Capitolo quarantuno
Lauren sbuffò per l'ennesima volta. Le doleva il braccio per averlo tenuto nella stessa posizione da ore, usato come gruccia per Dinah.
La polinesiana era stata invitata ad una cena con i parenti di Siope. Lui stava cercando di recuperare il loro rapporto in tutti i modi e anche Dinah tentava di perdonarlo per aver giocato alle spalle di una sua amica, tentava di dimenticare l'atteggiamento sulfureo attuato dal ragazzo.
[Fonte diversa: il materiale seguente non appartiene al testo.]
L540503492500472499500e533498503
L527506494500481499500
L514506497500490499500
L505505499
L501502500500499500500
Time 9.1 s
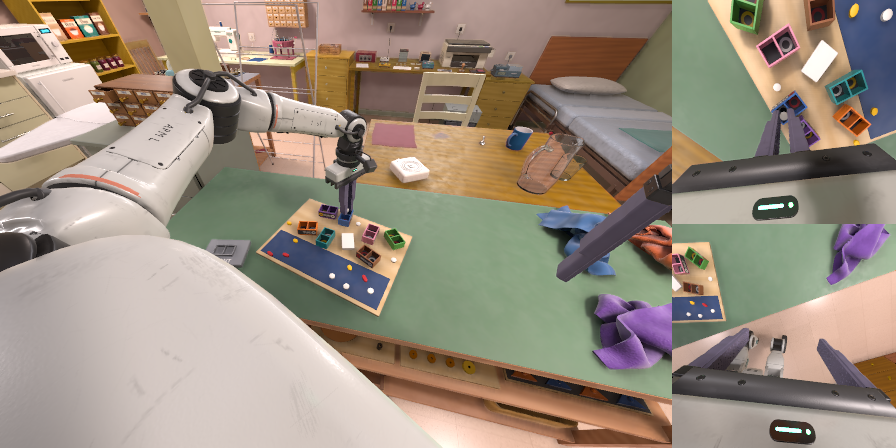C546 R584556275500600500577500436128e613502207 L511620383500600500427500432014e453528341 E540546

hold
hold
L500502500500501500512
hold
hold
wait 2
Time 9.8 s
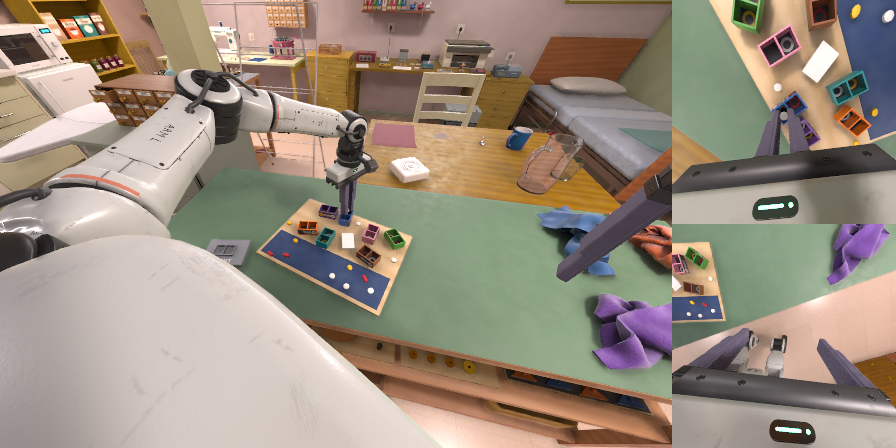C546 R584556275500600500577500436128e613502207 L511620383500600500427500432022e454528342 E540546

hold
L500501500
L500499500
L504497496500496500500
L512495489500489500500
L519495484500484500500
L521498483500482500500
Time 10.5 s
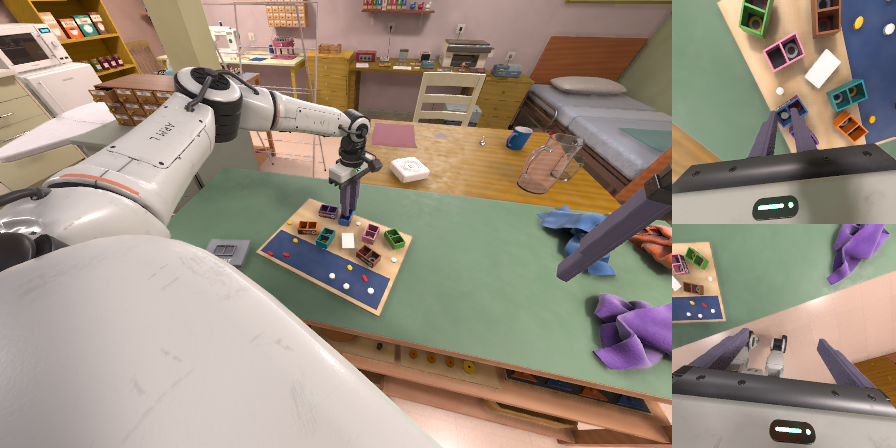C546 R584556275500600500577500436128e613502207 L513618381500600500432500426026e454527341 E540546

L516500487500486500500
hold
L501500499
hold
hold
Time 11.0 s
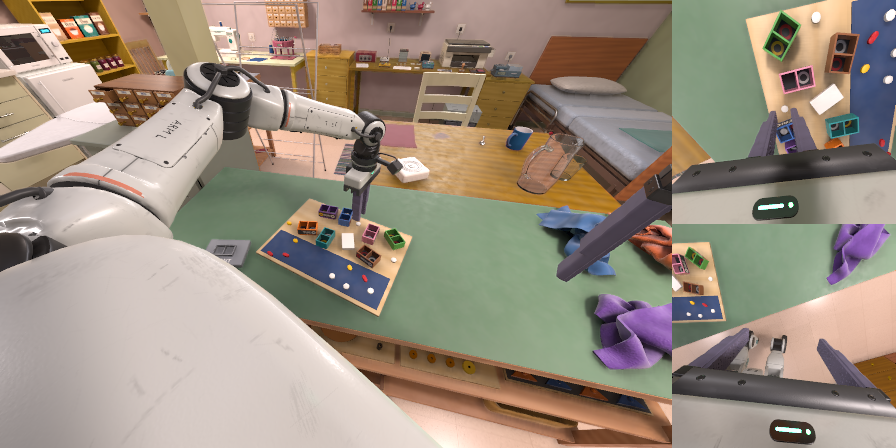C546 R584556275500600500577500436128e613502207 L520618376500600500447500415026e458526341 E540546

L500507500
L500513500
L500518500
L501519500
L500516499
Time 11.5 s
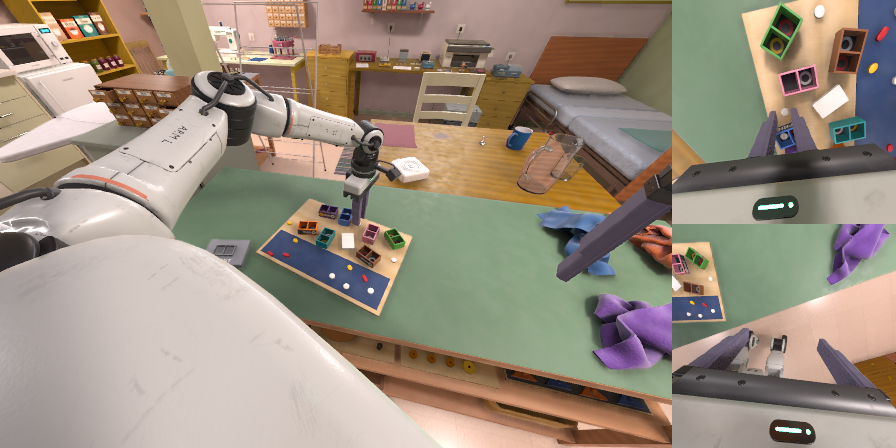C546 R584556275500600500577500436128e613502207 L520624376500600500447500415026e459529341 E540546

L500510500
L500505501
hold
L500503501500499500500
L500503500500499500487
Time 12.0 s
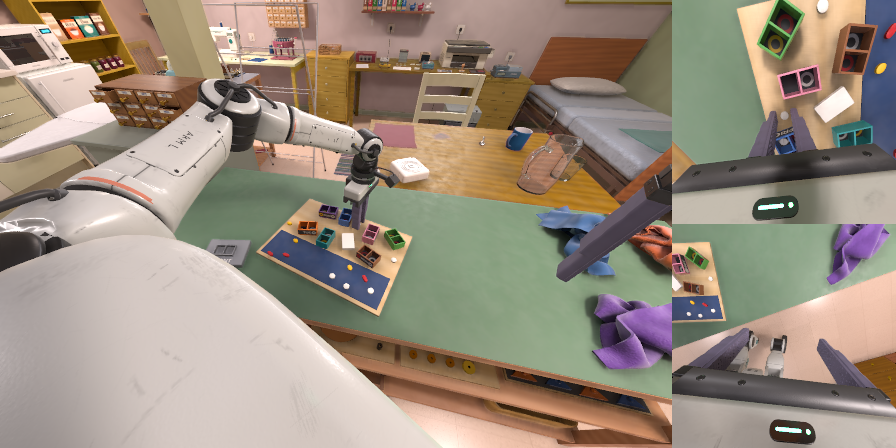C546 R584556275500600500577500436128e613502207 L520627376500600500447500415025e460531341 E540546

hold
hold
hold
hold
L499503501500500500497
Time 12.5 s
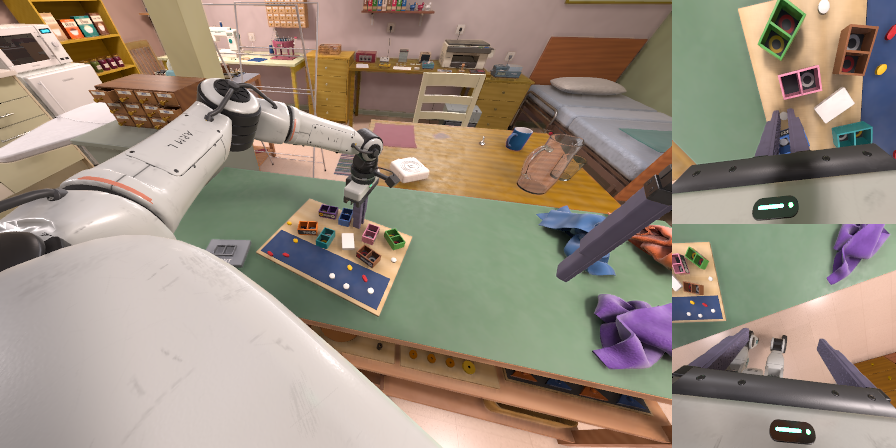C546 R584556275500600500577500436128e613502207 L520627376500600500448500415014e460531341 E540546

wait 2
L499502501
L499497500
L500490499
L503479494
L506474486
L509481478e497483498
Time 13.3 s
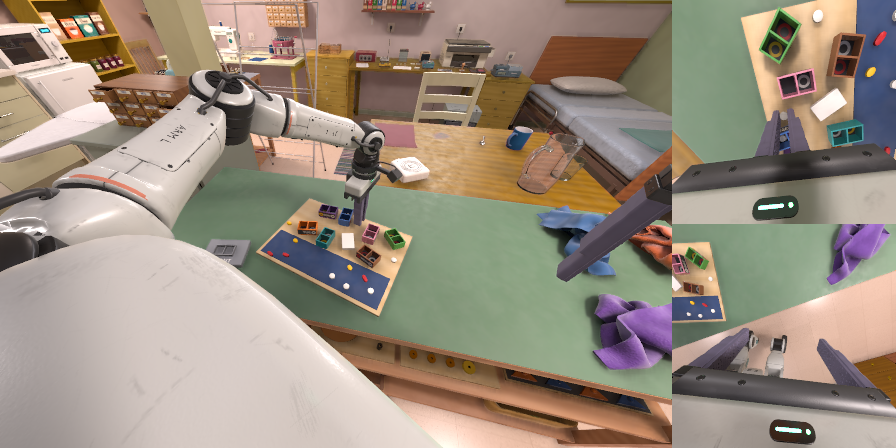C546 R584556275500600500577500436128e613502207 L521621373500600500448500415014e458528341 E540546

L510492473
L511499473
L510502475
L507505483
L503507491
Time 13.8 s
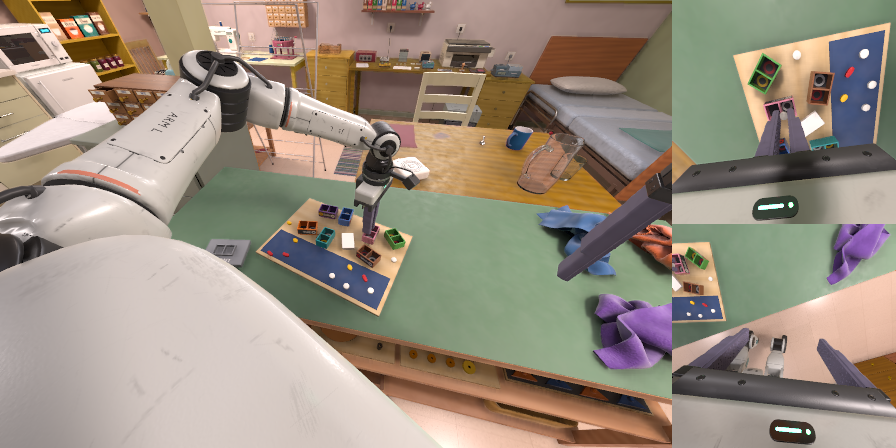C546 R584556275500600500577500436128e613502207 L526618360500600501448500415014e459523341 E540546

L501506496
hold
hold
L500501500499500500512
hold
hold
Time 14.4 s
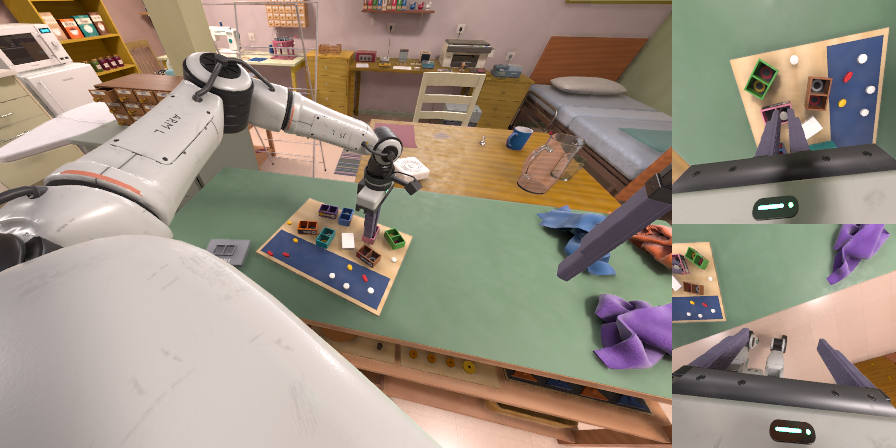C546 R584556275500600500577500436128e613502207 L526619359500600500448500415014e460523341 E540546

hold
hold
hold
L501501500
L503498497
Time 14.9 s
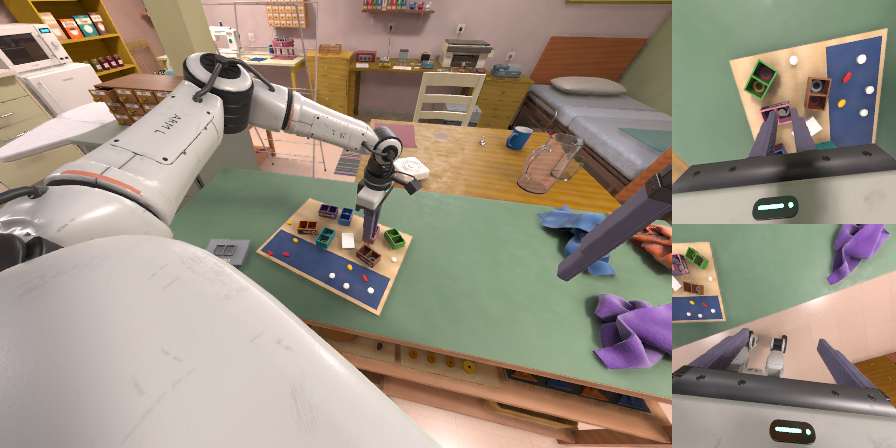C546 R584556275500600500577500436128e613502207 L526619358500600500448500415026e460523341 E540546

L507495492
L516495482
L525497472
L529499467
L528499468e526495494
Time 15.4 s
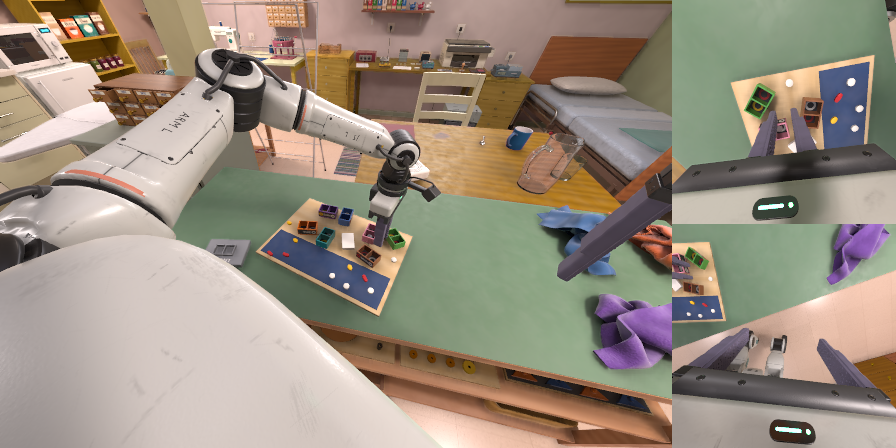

Gli voleva bene, teneva a lui e perderlo non era nelle sue intenzioni, eppure non riusciva a guardare oltre ciò che aveva compiuto. Ci stava provando, almeno si stava dando una possibilità.
Doveva trovare l'abito adatto per presentarsi alla famiglia di Siope, qualcosa di non troppo formale ma elegante, che mettesse in risalto le sue curve esentando volgarità accentuando leziosità. Era già il quinto vestito che provava e, prima di dirigersi al camerino, ispezionava ogni capo d'abbigliamento, meticolosa.
Due ore e Lauren già non ne poteva più. Aveva accettato solamente perché restare a casa le impediva di pensare lucidamente e i dubbi le risuonavano in testa come una litania. Al centro di questo tumulto era situata Camila.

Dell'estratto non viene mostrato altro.